The Alpha Scientist

Discovering alpha in the stock market using data science

Reddit for Fun and Profit [part 1]

Author: Chad Gray

The news story in 2021 that captured the complete attention of the financial press was the Gamestop / WallStreetBets / RoaringKitty episode of late January. A group of presumably small, retail traders banded together on Reddit's r/wallstreetbets forum to drive the price of $GME, $AMC and other "meme stocks" to unimaginable heights, wreaking havoc with the crowd of hedge funds who had shorted the stocks.

In the wake of that headline-grabbing incident, many a hedge fund has begun to consider social media buzz - especially on "meme stocks" as a risk factor to consider when taking large positions, especially short ones. The smartest funds are going beyond simply hand-wringing and are starting to monitor social media forums like r/wallstreetbets to identify potential risks in their portfolios.

Below, I'm going to walk through an example of collecting r/wallstreetbets activity on a handful of example stocks using Reddit's semi-unofficial PushShift API and related packages. In a following post, I'll walk through a simple example of sentiment analysis using VADER, and other assorted python packages.
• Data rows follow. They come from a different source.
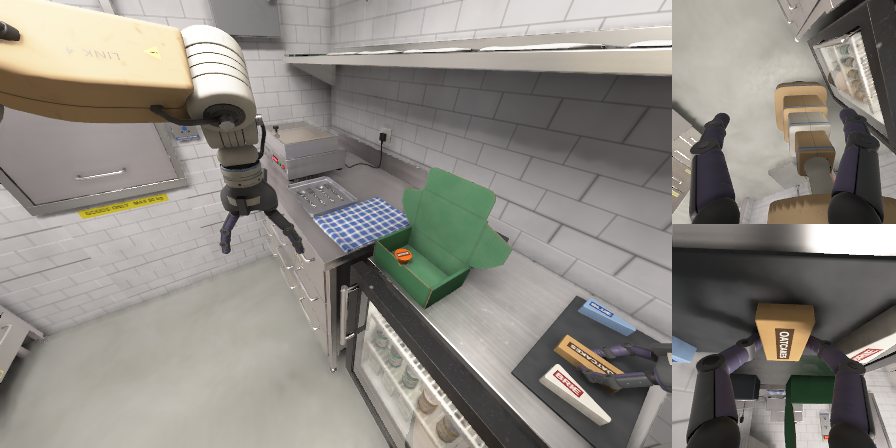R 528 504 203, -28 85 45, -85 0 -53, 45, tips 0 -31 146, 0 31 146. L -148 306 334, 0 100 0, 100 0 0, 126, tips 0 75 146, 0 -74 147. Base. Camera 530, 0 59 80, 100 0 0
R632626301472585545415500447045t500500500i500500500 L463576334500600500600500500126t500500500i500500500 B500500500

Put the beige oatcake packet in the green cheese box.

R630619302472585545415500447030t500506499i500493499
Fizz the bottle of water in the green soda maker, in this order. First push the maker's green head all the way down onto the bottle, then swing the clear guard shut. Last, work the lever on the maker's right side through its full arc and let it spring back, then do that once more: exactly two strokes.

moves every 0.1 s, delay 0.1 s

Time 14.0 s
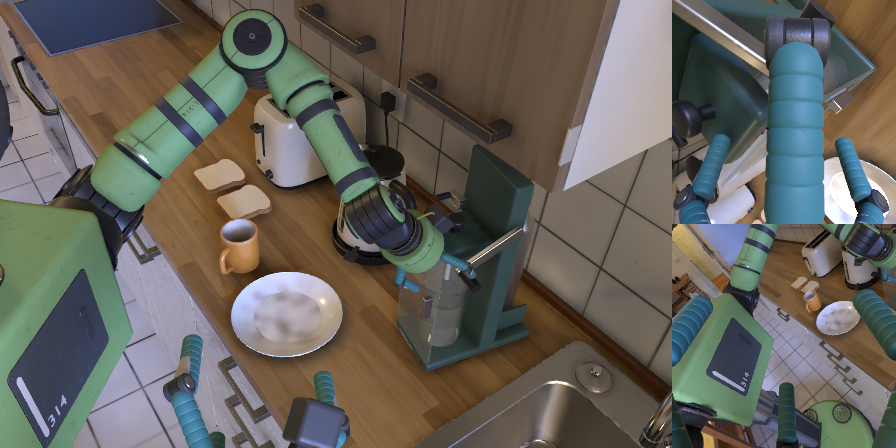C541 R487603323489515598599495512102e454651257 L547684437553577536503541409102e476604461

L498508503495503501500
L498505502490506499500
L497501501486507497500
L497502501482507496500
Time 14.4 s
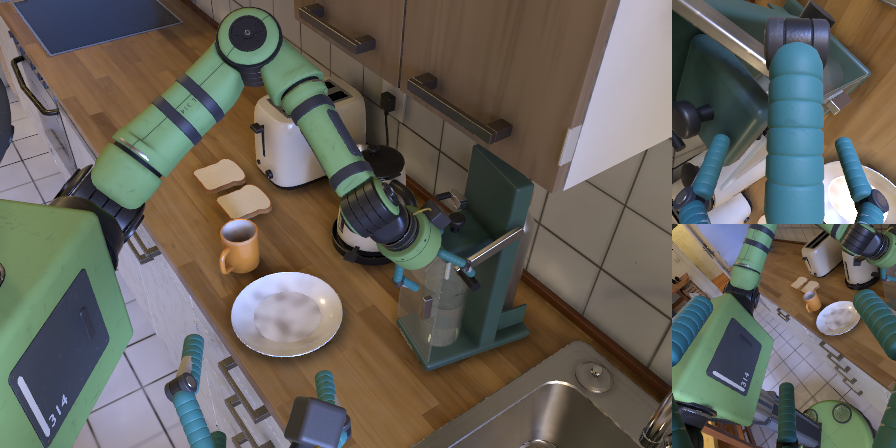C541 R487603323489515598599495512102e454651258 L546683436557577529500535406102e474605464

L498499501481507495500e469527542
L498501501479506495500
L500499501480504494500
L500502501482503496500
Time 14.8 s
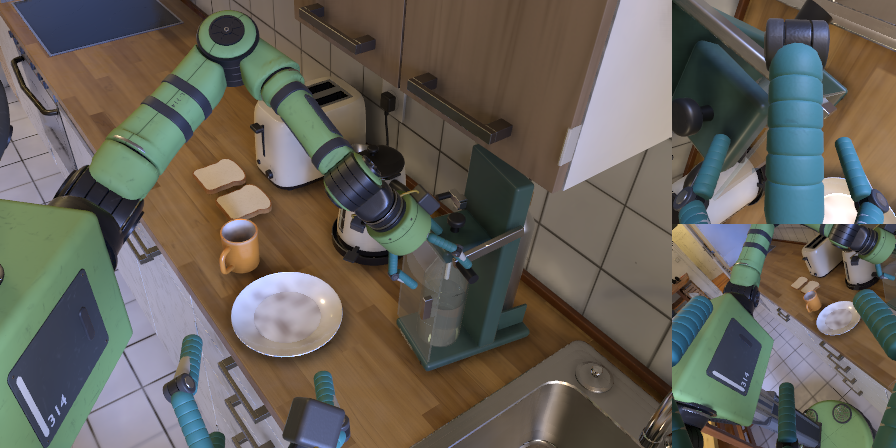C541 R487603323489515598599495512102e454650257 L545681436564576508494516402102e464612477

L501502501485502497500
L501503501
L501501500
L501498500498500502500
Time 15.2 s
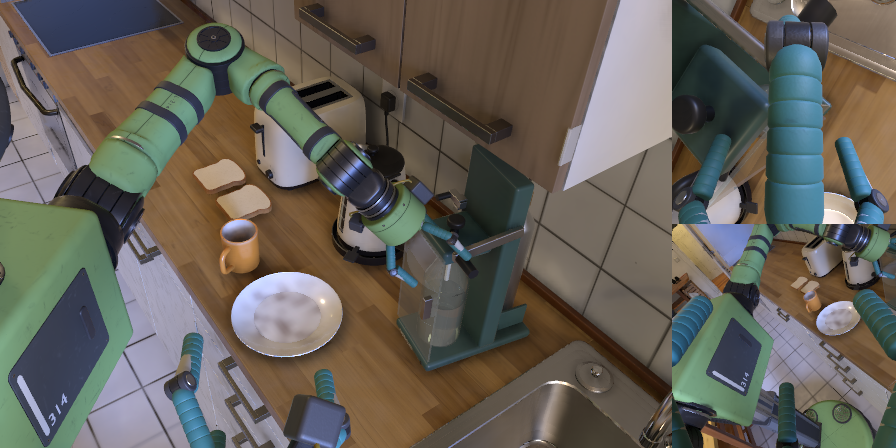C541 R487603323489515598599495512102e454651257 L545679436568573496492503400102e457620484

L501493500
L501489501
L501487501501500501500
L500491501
If you'd like to experiment with the below code without tedious copy-pasting, I've made it available on the below Google Colab link.

Setup and Download

We will access the PushShift API through a python package named psaw (acronym for "PushShift API Wrapper") so first we'll need to pip install that. If you don't already have the fantastically useful jsonlines package installed, it'd be a good idea to install that too.

In [1]:
!pip install psaw
!pip install jsonlines
Requirement already satisfied: psaw in /Library/Frameworks/Python.framework/Versions/3.8/lib/python3.8/site-packages (0.1.0)
Requirement already satisfied: Click in /Library/Frameworks/Python.framework/Versions/3.8/lib/python3.8/site-packages (from psaw) (8.0.1)
Requirement already satisfied: requests in /Library/Frameworks/Python.framework/Versions/3.8/lib/python3.8/site-packages (from psaw) (2.25.1)
Requirement already satisfied: urllib3<1.27,>=1.21.1 in /Library/Frameworks/Python.framework/Versions/3.8/lib/python3.8/site-packages (from requests->psaw) (1.26.4)
Requirement already satisfied: chardet<5,>=3.0.2 in /Library/Frameworks/Python.framework/Versions/3.8/lib/python3.8/site-packages (from requests->psaw) (4.0.0)
Requirement already satisfied: certifi>=2017.4.17 in /Library/Frameworks/Python.framework/Versions/3.8/lib/python3.8/site-packages (from requests->psaw) (2020.12.5)
Requirement already satisfied: idna<3,>=2.5 in /Library/Frameworks/Python.framework/Versions/3.8/lib/python3.8/site-packages (from requests->psaw) (2.10)
WARNING: You are using pip version 21.2.2; however, version 21.3.1 is available.
You should consider upgrading via the '/Library/Frameworks/Python.framework/Versions/3.8/bin/python3.8 -m pip install --upgrade pip' command.
Requirement already satisfied: jsonlines in /Library/Frameworks/Python.framework/Versions/3.8/lib/python3.8/site-packages (2.0.0)
WARNING: You are using pip version 21.2.2; however, version 21.3.1 is available.
You should consider upgrading via the '/Library/Frameworks/Python.framework/Versions/3.8/bin/python3.8 -m pip install --upgrade pip' command.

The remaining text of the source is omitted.